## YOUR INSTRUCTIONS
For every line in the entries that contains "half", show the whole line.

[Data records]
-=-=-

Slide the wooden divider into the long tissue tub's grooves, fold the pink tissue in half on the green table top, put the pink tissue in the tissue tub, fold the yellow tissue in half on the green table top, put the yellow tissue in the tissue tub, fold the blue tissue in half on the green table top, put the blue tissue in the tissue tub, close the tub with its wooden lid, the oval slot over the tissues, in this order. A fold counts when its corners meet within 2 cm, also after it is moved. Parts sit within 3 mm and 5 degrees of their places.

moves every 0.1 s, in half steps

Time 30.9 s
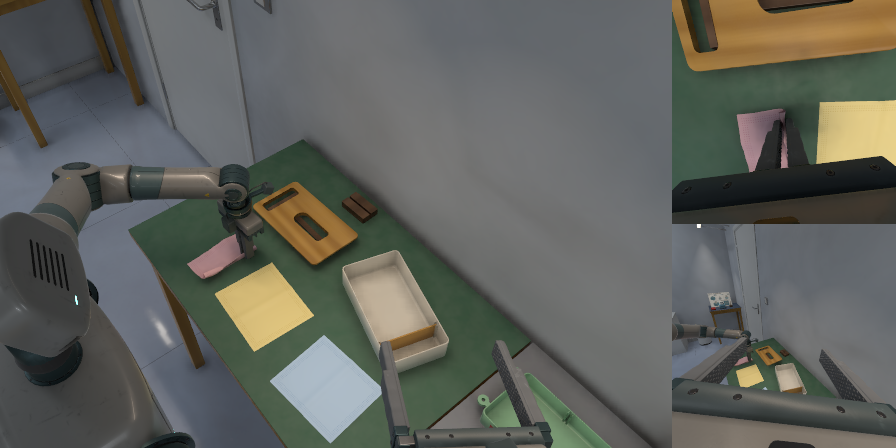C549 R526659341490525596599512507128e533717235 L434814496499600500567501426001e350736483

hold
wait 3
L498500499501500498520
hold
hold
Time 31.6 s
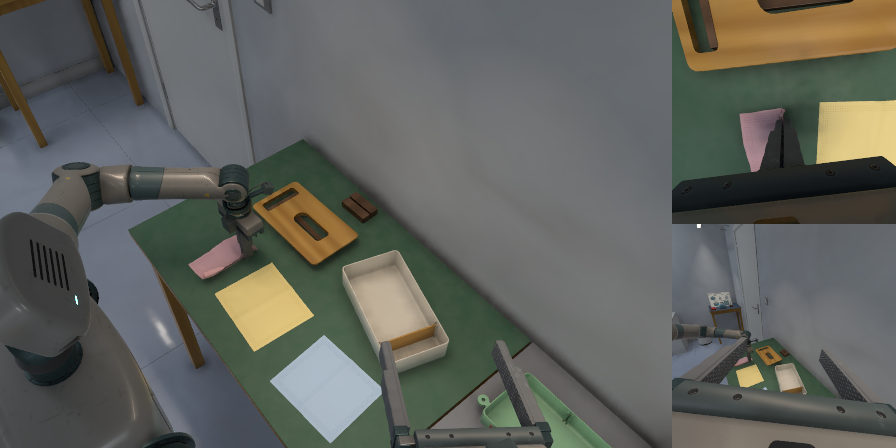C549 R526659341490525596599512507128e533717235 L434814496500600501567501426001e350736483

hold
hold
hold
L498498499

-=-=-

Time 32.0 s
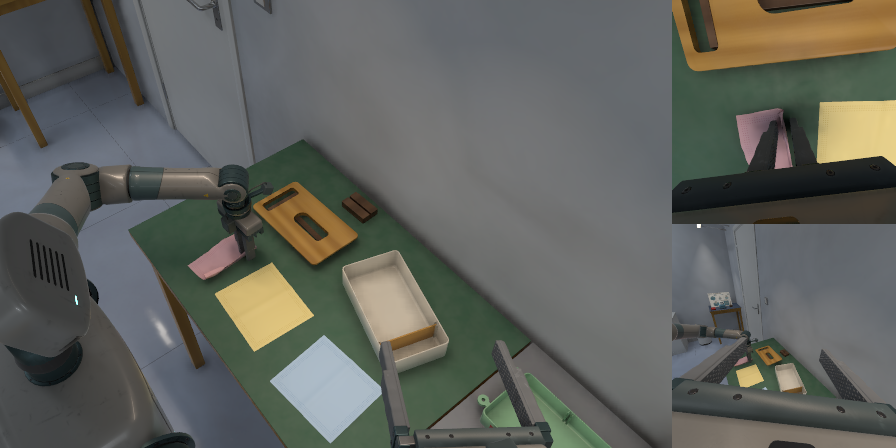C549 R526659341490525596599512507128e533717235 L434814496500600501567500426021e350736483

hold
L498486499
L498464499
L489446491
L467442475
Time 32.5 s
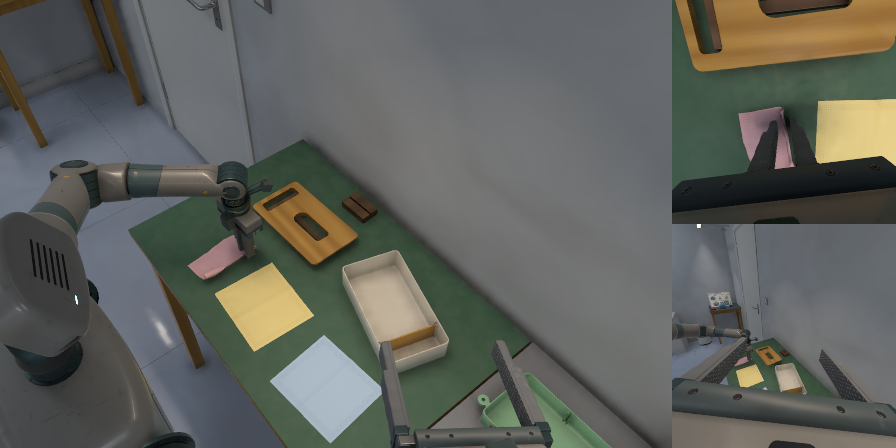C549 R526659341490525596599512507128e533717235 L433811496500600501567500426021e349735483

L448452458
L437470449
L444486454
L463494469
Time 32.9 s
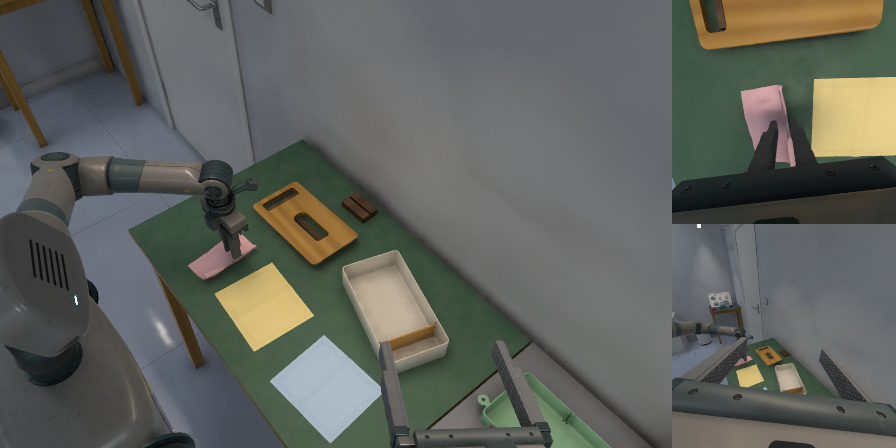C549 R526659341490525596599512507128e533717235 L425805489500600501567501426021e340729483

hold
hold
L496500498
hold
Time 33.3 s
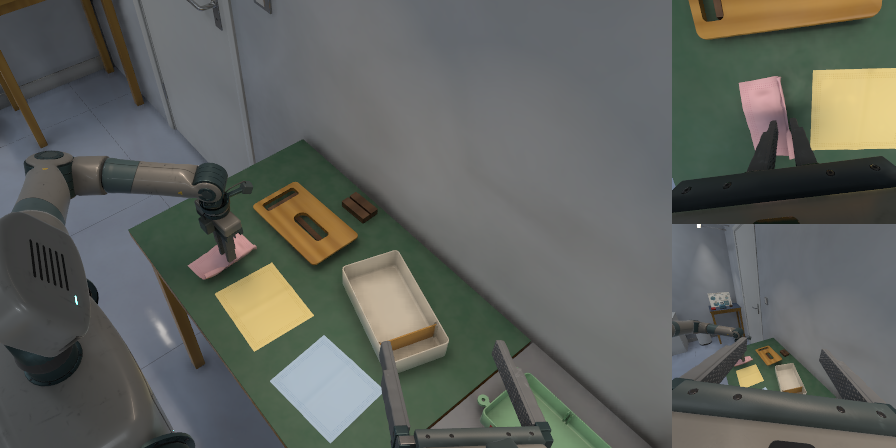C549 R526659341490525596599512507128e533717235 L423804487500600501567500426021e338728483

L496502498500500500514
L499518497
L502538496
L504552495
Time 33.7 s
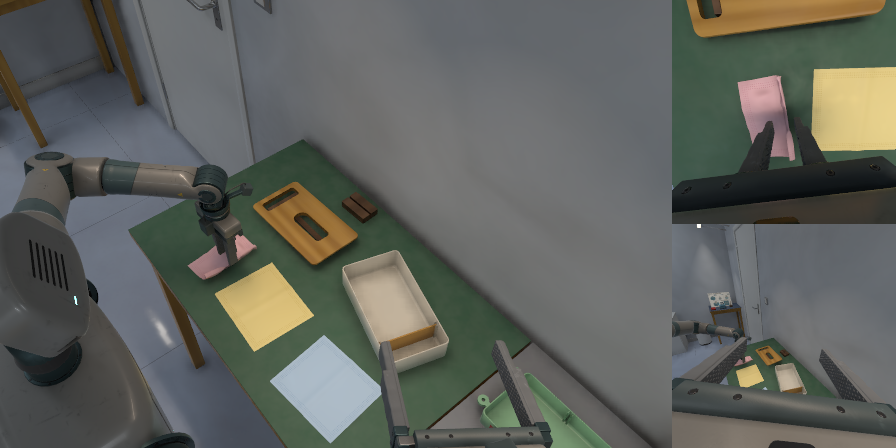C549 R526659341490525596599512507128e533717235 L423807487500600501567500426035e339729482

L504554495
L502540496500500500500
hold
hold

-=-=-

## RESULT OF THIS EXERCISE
Slide the wooden divider into the long tissue tub's grooves, fold the pink tissue in half on the green table top, put the pink tissue in the tissue tub, fold the yellow tissue in half on the green table top, put the yellow tissue in the tissue tub, fold the blue tissue in half on the green table top, put the blue tissue in the tissue tub, close the tub with its wooden lid, the oval slot over the tissues, in this order. A fold counts when its corners meet within 2 cm, also after it is moved. Parts sit within 3 mm and 5 degrees of their places.
moves every 0.1 s, in half steps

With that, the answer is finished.